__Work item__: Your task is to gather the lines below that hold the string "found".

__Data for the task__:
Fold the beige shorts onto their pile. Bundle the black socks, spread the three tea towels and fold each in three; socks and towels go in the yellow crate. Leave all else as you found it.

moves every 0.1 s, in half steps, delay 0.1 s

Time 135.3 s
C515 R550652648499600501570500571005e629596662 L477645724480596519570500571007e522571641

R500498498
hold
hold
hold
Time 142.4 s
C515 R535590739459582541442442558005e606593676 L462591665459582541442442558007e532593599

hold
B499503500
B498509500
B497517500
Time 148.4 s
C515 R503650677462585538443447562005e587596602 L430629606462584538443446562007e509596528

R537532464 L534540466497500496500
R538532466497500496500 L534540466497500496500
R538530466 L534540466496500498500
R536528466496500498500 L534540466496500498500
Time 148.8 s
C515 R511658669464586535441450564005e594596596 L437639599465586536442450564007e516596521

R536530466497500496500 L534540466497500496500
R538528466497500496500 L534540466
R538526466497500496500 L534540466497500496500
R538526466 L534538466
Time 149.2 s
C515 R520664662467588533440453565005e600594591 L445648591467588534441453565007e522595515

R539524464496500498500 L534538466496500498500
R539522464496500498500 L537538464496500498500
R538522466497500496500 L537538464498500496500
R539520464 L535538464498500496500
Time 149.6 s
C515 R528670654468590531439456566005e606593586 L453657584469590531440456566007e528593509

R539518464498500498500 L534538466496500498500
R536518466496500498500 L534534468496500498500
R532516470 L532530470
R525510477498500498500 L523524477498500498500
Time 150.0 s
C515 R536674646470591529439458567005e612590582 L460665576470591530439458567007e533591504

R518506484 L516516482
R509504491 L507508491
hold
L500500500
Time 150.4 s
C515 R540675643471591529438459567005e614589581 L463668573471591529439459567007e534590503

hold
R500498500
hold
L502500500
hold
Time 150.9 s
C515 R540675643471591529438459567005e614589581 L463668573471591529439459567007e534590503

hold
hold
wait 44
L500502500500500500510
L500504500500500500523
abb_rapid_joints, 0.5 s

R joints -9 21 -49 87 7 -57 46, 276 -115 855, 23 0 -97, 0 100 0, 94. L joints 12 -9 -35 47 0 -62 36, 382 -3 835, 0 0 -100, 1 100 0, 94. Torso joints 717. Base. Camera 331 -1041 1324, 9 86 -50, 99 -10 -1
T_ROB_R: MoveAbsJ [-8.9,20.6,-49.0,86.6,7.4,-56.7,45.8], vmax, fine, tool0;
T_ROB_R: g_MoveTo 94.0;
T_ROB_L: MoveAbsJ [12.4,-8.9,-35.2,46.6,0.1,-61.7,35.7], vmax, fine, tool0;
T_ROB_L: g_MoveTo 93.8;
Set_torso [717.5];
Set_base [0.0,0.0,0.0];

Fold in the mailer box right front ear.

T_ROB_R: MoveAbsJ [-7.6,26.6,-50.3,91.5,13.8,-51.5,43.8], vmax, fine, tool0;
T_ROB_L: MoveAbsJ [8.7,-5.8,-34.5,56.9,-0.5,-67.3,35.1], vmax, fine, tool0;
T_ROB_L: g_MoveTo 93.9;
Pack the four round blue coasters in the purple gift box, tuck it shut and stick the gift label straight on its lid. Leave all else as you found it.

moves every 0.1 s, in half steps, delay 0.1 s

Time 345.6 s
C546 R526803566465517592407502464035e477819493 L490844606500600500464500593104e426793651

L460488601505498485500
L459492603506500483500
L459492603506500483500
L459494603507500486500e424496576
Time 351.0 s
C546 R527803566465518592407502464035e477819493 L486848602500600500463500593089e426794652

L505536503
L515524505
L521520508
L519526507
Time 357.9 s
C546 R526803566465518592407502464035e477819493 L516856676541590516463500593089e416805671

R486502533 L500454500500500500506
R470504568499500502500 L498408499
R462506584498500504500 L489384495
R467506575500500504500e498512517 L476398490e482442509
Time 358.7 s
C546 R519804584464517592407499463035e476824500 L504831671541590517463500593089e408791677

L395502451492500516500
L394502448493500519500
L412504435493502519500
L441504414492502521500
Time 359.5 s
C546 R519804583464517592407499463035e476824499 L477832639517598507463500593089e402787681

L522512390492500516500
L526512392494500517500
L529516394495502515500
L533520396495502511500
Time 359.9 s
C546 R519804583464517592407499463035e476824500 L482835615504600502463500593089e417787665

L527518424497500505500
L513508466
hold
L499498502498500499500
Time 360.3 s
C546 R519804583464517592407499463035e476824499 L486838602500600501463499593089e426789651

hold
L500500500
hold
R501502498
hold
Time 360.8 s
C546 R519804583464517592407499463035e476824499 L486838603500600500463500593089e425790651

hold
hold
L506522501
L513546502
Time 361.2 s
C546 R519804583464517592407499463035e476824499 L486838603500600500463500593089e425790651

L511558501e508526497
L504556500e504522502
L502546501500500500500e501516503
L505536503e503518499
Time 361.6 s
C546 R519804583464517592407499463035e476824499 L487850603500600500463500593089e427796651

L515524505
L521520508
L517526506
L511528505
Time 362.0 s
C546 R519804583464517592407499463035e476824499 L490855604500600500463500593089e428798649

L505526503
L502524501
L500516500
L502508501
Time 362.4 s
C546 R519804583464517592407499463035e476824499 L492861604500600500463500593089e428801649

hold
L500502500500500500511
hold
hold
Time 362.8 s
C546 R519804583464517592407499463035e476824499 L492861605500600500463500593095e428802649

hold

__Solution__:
Fold the beige shorts onto their pile. Bundle the black socks, spread the three tea towels and fold each in three; socks and towels go in the yellow crate. Leave all else as you found it.
Pack the four round blue coasters in the purple gift box, tuck it shut and stick the gift label straight on its lid. Leave all else as you found it.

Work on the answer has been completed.